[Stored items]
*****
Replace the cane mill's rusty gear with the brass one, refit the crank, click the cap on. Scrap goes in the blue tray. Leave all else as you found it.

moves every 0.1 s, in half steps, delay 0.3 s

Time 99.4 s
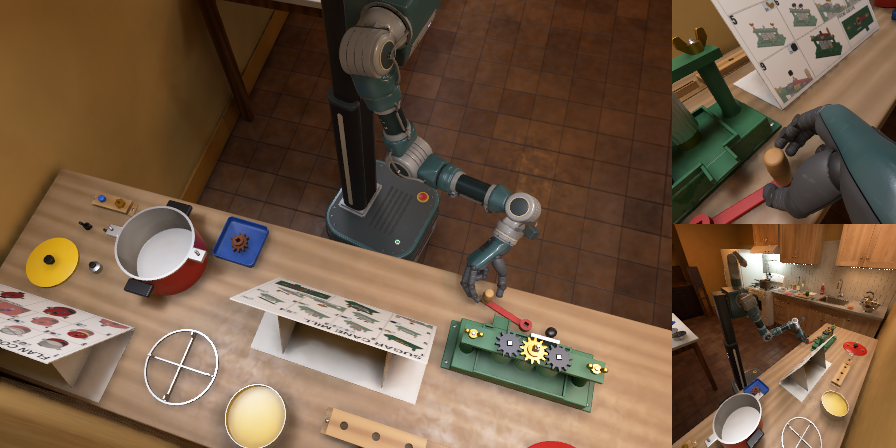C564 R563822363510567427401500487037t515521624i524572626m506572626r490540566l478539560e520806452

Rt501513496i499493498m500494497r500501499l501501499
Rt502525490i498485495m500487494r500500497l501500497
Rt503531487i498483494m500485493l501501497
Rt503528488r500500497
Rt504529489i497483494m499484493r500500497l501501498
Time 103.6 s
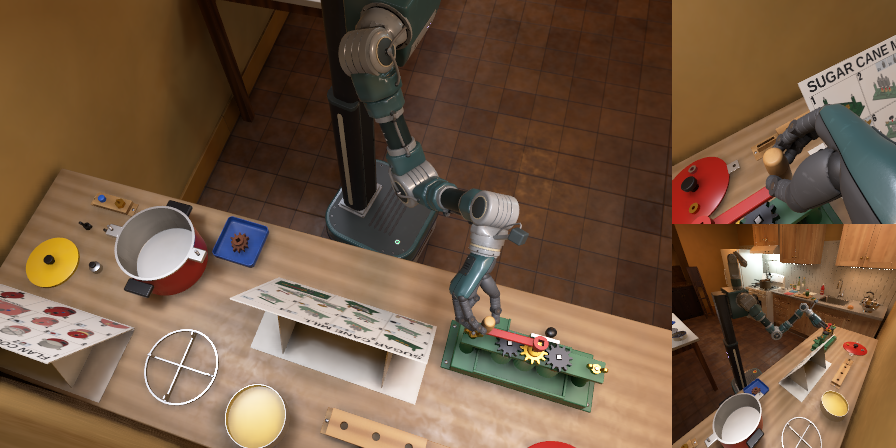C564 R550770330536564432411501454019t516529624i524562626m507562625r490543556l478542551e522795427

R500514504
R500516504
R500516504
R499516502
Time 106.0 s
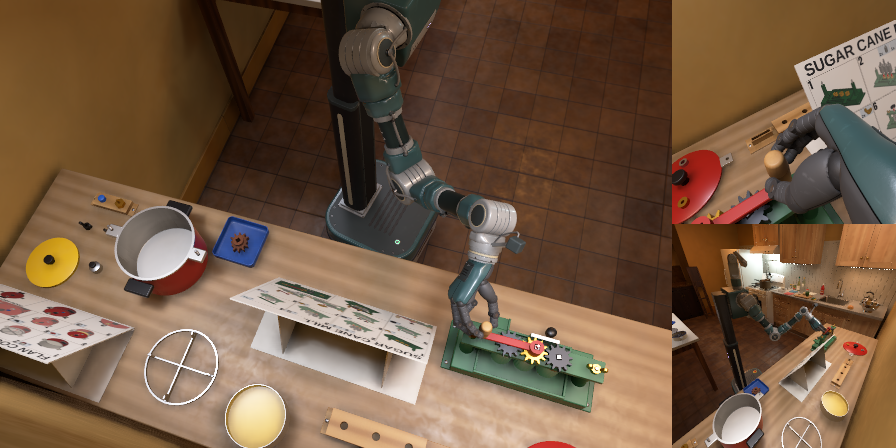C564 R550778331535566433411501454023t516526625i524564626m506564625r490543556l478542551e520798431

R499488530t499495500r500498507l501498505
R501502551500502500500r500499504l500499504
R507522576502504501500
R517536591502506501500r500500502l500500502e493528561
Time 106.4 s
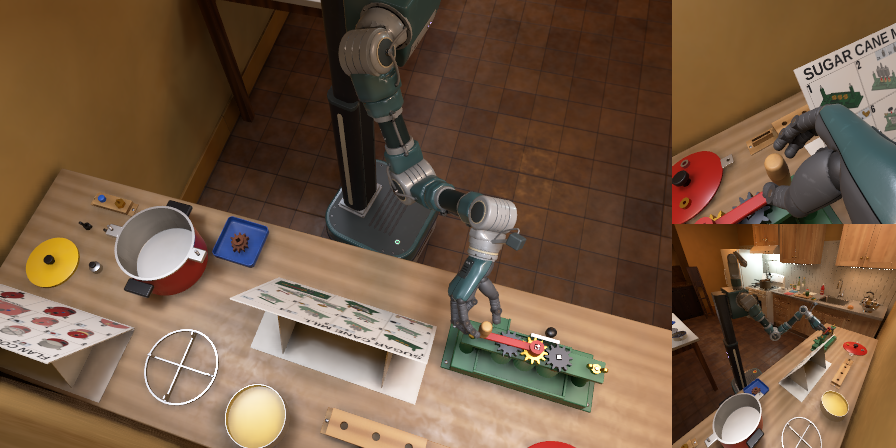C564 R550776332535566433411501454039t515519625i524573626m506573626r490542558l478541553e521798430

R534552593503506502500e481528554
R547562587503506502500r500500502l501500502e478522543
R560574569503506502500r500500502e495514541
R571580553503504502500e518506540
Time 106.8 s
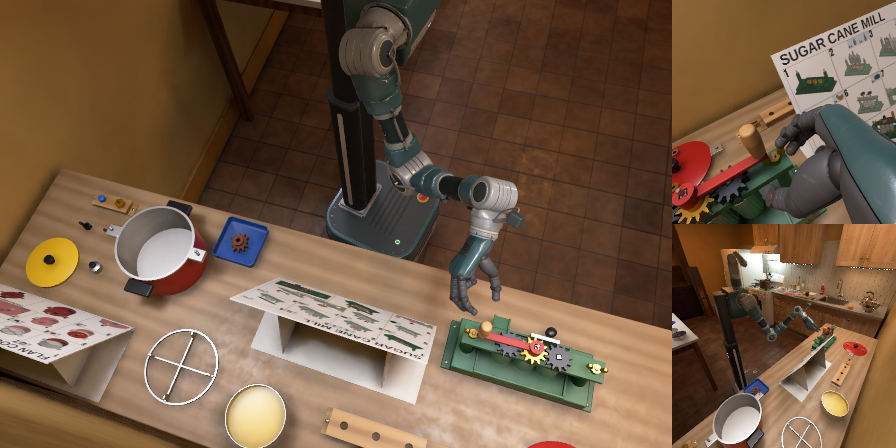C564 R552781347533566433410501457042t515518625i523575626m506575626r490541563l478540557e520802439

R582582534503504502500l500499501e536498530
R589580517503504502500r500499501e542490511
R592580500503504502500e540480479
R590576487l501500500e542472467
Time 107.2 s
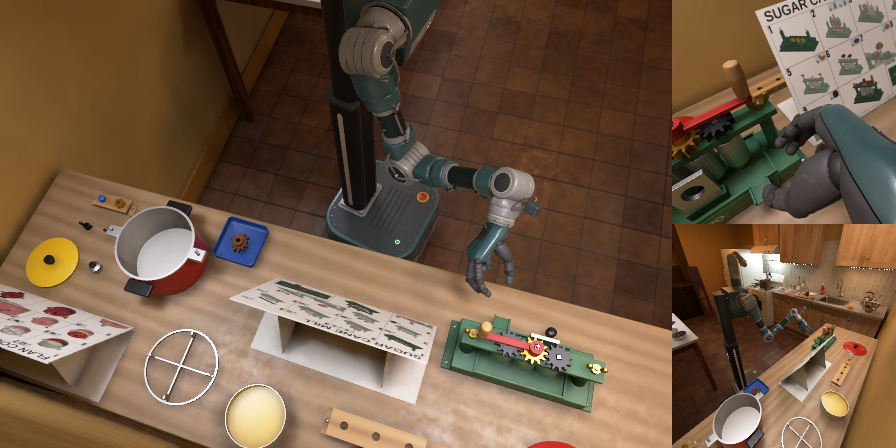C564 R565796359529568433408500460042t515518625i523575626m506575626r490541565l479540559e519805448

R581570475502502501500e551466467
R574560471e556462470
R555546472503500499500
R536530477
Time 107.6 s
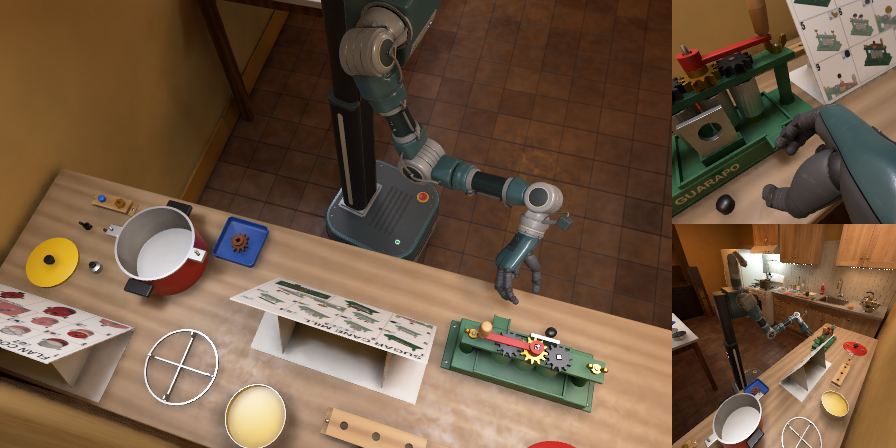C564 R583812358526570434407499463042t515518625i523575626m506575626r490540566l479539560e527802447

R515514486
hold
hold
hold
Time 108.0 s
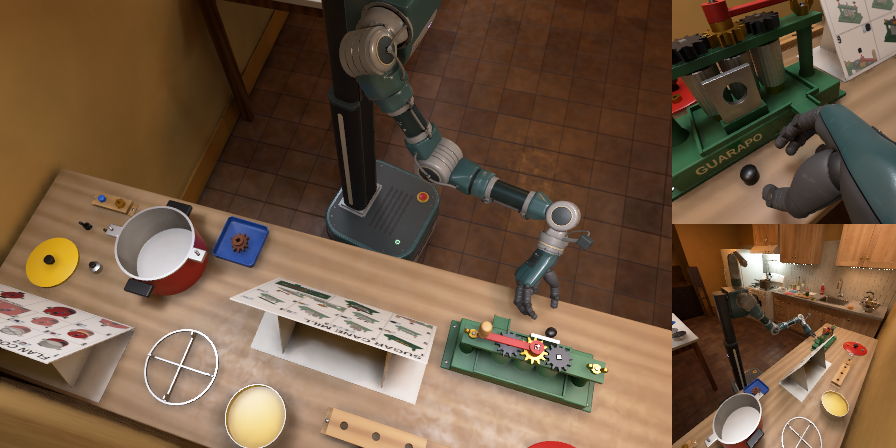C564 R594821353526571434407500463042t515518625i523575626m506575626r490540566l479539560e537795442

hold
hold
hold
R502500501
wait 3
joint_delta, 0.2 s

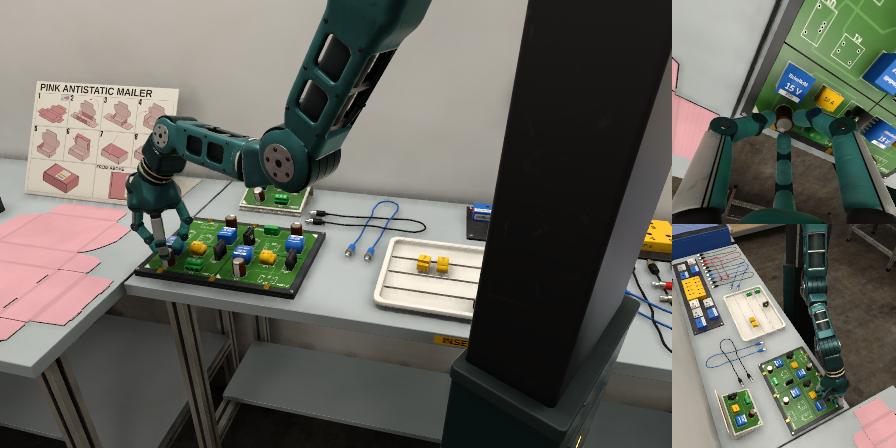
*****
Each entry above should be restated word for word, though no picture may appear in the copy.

Replace the cane mill's rusty gear with the brass one, refit the crank, click the cap on. Scrap goes in the blue tray. Leave all else as you found it.

moves every 0.1 s, in half steps, delay 0.3 s

Time 99.4 s
C564 R563822363510567427401500487037t515521624i524572626m506572626r490540566l478539560e520806452

Rt501513496i499493498m500494497r500501499l501501499
Rt502525490i498485495m500487494r500500497l501500497
Rt503531487i498483494m500485493l501501497
Rt503528488r500500497
Rt504529489i497483494m499484493r500500497l501501498
Time 103.6 s
C564 R550770330536564432411501454019t516529624i524562626m507562625r490543556l478542551e522795427

R500514504
R500516504
R500516504
R499516502
Time 106.0 s
C564 R550778331535566433411501454023t516526625i524564626m506564625r490543556l478542551e520798431

R499488530t499495500r500498507l501498505
R501502551500502500500r500499504l500499504
R507522576502504501500
R517536591502506501500r500500502l500500502e493528561
Time 106.4 s
C564 R550776332535566433411501454039t515519625i524573626m506573626r490542558l478541553e521798430

R534552593503506502500e481528554
R547562587503506502500r500500502l501500502e478522543
R560574569503506502500r500500502e495514541
R571580553503504502500e518506540
Time 106.8 s
C564 R552781347533566433410501457042t515518625i523575626m506575626r490541563l478540557e520802439

R582582534503504502500l500499501e536498530
R589580517503504502500r500499501e542490511
R592580500503504502500e540480479
R590576487l501500500e542472467
Time 107.2 s
C564 R565796359529568433408500460042t515518625i523575626m506575626r490541565l479540559e519805448

R581570475502502501500e551466467
R574560471e556462470
R555546472503500499500
R536530477
Time 107.6 s
C564 R583812358526570434407499463042t515518625i523575626m506575626r490540566l479539560e527802447

R515514486
hold
hold
hold
Time 108.0 s
C564 R594821353526571434407500463042t515518625i523575626m506575626r490540566l479539560e537795442

hold
hold
hold
R502500501
wait 3
joint_delta, 0.2 s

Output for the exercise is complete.